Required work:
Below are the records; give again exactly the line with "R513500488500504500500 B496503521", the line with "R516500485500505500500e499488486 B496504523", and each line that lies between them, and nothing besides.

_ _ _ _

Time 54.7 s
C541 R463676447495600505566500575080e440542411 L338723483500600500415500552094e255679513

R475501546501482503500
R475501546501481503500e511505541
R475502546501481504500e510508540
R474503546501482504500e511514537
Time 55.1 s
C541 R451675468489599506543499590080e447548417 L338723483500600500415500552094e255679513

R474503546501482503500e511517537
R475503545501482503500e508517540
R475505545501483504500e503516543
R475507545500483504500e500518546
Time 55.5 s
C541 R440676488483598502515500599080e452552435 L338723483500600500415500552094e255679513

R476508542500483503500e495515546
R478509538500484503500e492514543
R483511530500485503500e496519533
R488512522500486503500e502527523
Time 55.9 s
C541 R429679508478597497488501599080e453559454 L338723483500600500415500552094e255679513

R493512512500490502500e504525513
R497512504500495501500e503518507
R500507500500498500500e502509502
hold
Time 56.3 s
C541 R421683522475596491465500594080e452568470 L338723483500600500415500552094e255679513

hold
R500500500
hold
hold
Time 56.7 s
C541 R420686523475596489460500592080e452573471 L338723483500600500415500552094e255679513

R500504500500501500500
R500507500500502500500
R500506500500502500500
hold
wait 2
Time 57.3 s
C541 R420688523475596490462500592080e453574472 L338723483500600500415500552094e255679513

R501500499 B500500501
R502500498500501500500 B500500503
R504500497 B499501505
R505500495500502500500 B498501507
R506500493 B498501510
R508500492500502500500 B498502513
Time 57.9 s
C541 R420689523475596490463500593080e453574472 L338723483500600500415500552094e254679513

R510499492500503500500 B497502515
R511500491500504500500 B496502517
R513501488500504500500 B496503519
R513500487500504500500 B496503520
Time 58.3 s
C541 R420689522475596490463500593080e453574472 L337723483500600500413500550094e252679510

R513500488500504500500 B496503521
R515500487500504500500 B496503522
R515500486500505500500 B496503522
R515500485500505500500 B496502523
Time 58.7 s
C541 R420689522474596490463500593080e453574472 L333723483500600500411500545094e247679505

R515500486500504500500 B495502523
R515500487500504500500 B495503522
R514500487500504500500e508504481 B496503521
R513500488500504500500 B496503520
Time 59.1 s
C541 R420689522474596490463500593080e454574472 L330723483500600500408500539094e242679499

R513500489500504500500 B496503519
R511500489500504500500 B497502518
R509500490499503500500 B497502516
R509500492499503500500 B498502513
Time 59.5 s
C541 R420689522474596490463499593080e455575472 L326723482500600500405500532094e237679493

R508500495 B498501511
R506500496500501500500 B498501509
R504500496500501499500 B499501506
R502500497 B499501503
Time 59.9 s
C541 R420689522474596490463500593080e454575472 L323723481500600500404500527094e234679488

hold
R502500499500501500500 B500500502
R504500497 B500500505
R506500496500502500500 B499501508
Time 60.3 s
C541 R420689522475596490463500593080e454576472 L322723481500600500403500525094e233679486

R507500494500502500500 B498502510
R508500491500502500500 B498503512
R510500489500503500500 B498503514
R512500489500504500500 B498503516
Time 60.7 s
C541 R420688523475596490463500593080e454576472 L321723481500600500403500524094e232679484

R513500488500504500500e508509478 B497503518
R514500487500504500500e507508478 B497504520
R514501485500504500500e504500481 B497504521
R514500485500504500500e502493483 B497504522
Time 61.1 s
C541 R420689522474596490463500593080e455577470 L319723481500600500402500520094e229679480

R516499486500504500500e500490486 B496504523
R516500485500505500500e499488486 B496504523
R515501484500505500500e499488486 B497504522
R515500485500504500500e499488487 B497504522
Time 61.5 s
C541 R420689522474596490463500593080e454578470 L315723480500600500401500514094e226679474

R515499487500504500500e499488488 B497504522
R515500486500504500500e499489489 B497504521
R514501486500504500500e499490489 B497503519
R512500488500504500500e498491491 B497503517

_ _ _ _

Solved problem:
R513500488500504500500 B496503521
R515500487500504500500 B496503522
R515500486500505500500 B496503522
R515500485500505500500 B496502523
Time 58.7 s
C541 R420689522474596490463500593080e453574472 L333723483500600500411500545094e247679505

R515500486500504500500 B495502523
R515500487500504500500 B495503522
R514500487500504500500e508504481 B496503521
R513500488500504500500 B496503520
Time 59.1 s
C541 R420689522474596490463500593080e454574472 L330723483500600500408500539094e242679499

R513500489500504500500 B496503519
R511500489500504500500 B497502518
R509500490499503500500 B497502516
R509500492499503500500 B498502513
Time 59.5 s
C541 R420689522474596490463499593080e455575472 L326723482500600500405500532094e237679493

R508500495 B498501511
R506500496500501500500 B498501509
R504500496500501499500 B499501506
R502500497 B499501503
Time 59.9 s
C541 R420689522474596490463500593080e454575472 L323723481500600500404500527094e234679488

hold
R502500499500501500500 B500500502
R504500497 B500500505
R506500496500502500500 B499501508
Time 60.3 s
C541 R420689522475596490463500593080e454576472 L322723481500600500403500525094e233679486

R507500494500502500500 B498502510
R508500491500502500500 B498503512
R510500489500503500500 B498503514
R512500489500504500500 B498503516
Time 60.7 s
C541 R420688523475596490463500593080e454576472 L321723481500600500403500524094e232679484

R513500488500504500500e508509478 B497503518
R514500487500504500500e507508478 B497504520
R514501485500504500500e504500481 B497504521
R514500485500504500500e502493483 B497504522
Time 61.1 s
C541 R420689522474596490463500593080e455577470 L319723481500600500402500520094e229679480

R516499486500504500500e500490486 B496504523
R516500485500505500500e499488486 B496504523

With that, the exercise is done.